Norm-referenced interpretation compares a score to a reference group, answering "How does this person compare?" Criterion-referenced interpretation judges performance against absolute standards, answering "Can this person do X?" Each serves different purposes: norm-referenced for selection and ranking, criterion-referenced for diagnosis and competency assessment.
Examine test manuals and compare how different tests report results using norm-referenced vs. criterion-referenced approaches. Discuss which interpretation is appropriate for specific decisions.
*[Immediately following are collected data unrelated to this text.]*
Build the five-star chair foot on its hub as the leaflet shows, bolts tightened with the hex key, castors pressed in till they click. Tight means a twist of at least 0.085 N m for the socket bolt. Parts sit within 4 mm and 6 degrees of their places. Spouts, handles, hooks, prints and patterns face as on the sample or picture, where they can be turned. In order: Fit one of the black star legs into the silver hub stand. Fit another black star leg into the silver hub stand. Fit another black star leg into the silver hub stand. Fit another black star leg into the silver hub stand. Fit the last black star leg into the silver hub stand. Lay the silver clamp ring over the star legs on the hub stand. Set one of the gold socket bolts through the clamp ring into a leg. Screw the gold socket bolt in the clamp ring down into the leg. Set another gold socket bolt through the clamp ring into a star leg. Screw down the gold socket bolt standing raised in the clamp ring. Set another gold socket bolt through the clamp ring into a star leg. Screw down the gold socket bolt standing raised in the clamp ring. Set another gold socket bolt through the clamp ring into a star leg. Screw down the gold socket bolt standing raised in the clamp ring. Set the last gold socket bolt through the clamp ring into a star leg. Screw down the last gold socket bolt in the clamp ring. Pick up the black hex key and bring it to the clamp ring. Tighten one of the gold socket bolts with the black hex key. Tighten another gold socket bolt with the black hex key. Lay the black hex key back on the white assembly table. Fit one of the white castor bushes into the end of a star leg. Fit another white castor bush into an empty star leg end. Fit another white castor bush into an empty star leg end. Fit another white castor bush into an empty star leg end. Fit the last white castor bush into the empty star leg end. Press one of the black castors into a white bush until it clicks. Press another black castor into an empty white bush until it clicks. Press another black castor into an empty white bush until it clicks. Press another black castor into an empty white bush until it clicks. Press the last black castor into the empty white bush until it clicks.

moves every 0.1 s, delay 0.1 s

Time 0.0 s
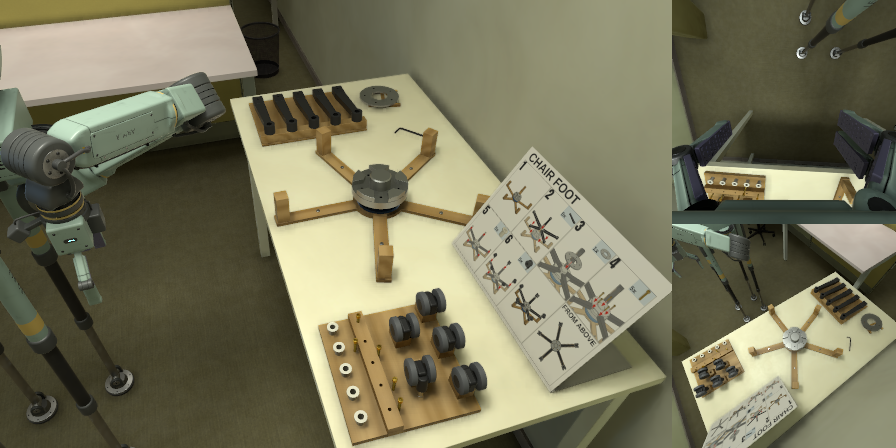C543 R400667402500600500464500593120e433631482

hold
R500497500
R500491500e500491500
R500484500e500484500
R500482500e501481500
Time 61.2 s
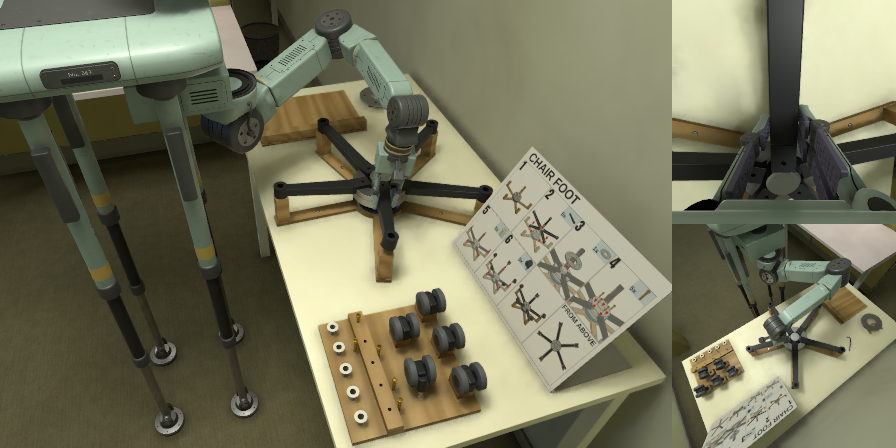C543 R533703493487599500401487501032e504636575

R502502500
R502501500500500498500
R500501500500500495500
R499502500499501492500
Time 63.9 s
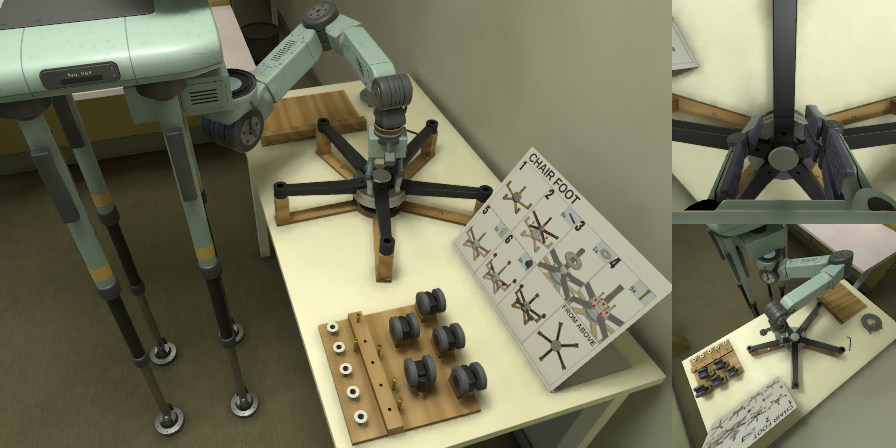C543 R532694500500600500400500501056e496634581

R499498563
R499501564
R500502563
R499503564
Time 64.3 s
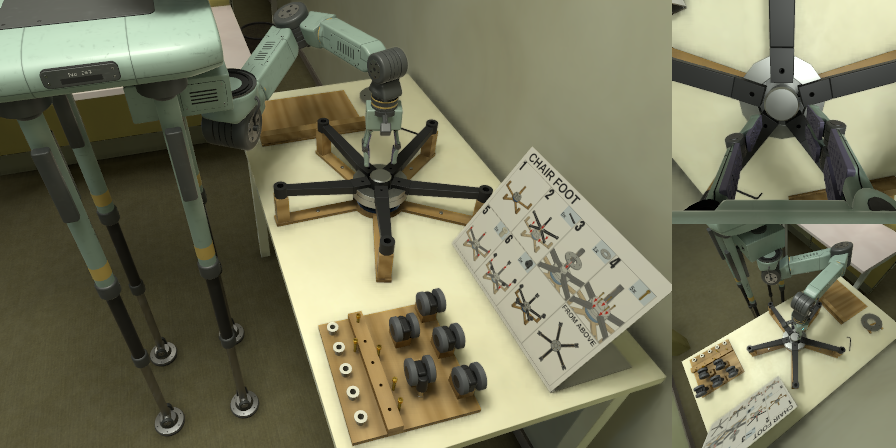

You've studied how scores acquire meaning through validity design — that a number by itself tells you nothing until you know what it's being compared to or what it's supposed to predict. Norm-referenced and criterion-referenced interpretation are two philosophically distinct answers to the question "what does this score mean?" and choosing the wrong framework for a given purpose produces systematically misleading information.
Norm-referenced interpretation answers: "How does this person compare to others?" The score derives its meaning entirely from a reference group — the normative sample. An IQ of 115 means "one standard deviation above the mean for this population." A percentile rank of 82 means "higher than 82% of the comparison group." The absolute level of performance is secondary to relative standing. This framework is essential for selection and ranking decisions — scholarship competitions, competitive admissions, hiring from a large applicant pool — because it directly answers "who performs best, relative to whom."
Criterion-referenced interpretation answers a different question: "Can this person do X?" Performance is judged against an absolute standard of competence, not against others. A passing score of 70% on a driver's test means the person demonstrated sufficient skill, regardless of whether most others passed or failed. A student either meets the third-grade reading standard or does not — where they rank among their peers is irrelevant to that judgment. Criterion-referenced tests are designed around the definition of competence, not around maximizing individual differences.
The distinction shapes test design in a concrete way. Norm-referenced tests must include items that spread scores across individuals — items that discriminate between people. An item that everyone gets right contributes nothing to ranking and is typically removed from a norm-referenced instrument. Criterion-referenced tests include items that map onto the competency domain, even if nearly all trained individuals get them right, because the question is whether the person has acquired that competency, not whether they score higher than someone else. Understanding this difference explains why the same content can be tested very differently depending on the interpretive purpose — and why the choice of framework must be driven by the decision the score is meant to inform, not by convention or convenience.